Tuesday, November 5, 2013



Apparently I am far from the only one who loves a good launch. NASA announced on Friday that live Wednesday at 11:14 pm on the New York Times Square’s giant screen much  like the New Year’s Eve ball NASA will broadcast a live video event.

Granted this is not the first time. There was the night time launch of the LADEE moon probe in Sept and back in 2012 there was the much heralded landing of Curiosity landing in the surface of Mars.

NASA launches were once carried on every network channel and perhaps the Networks might salvage some of their loses to cable if once again they were to carry these events. OF course now with the iPhone apps there are many apps that every space loving person should have but most importantly the NASA TV app as it covers everything from EVAs to Launches to Education Live and other shared media.

Back to the launch: The new crew – NASA astronaut Rick Mastracchio, Russian cosmonaut and Soyuz commander Mikhail Tyurin and Japan astronaut Koichi Wakata will launch from Kazakhstan, the Baikonur Cosmodrome in a Soyuz spacecraft. Look for the Times Square broadcast to begin at 10:15 pm and run until 11:45 pm on Wednesday November 6th, or download the app for your phone! 


Soon Mars is going to need a traffic controller! In the global running for space exploration is now India as it has already begun its final countdown and intends to launch with its sights set on Mars. 

On Tuesday afternoon the spacecraft called ‘Mangalvaan’ will launch from the small island of Chennai on the country’s southern coast. While no small feat, India has a space program that Is 50 years old and has in the past done things such as a lunar probe that detected (with the help of the US) water on the moon. 

Critics say that India is home to so many problems, poverty & more, that other worlds shouldn’t be a consideration. But others understand. That the development of satellite technology in India has benefited education, healthcare, mapped resources for water wells, should not go overlooked. 

But can they go the distance? Should the launch succeed then the craft faces an 11 month journey, travelling 140 million miles before reaching its intended destination. Hopefully next September will see India as the fourth nation to reach Mars following the US, Russia, and the ESA. Still, to put it in perspective, of 40 attempts, 16 have been successful. 

If it all works out; the more the merrier! There is so much we have yet to learn about Mars. Scientists are excited at the prospect of the India mission continuing to map the surface of Mars. They admit that we all have much to learn and welcome the addition of India to the club. 
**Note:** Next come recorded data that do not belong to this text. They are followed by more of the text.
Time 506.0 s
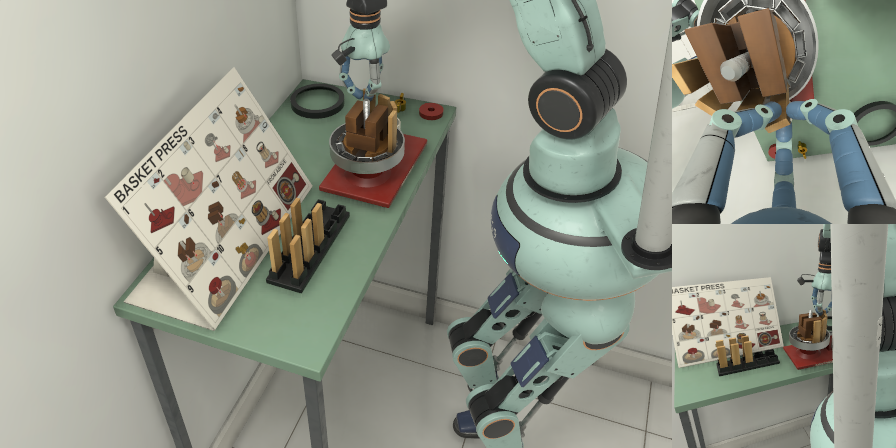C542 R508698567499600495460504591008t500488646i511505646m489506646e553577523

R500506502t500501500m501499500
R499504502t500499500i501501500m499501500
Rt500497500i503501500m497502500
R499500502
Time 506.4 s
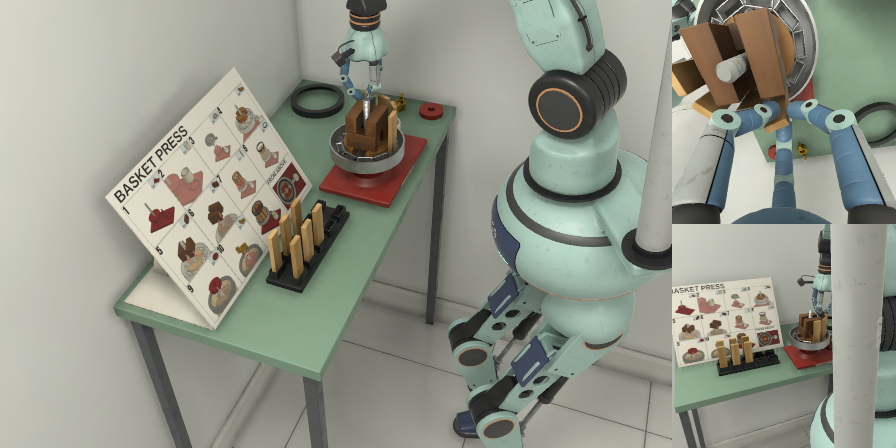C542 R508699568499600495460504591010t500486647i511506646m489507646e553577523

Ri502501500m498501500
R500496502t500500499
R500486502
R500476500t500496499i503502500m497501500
Soon after the India launch comes the NASA launch of the MAVEN from Cape Canaveral on November 18th. MAVEN seeks to understand how the changes occurred to the Mars Atmosphere and hopes that the answers will lead to a better understanding of the climate shifts on earth. 

While the unmanned probes are a constant on Mars, 2030 hopes to see a manned expedition. 

An after-thought; the India spacecraft will have an instrument that can sniff out Methane if it is there. Apparently as scientists are positive of the past positives (even though Curiosity has had no luck finding any) and feel that Methane will offer the sign of life that they are hoping for. Methane as proof of life is indeed possible. There exist many extremophiles that either breath Methane OR exhale Methane.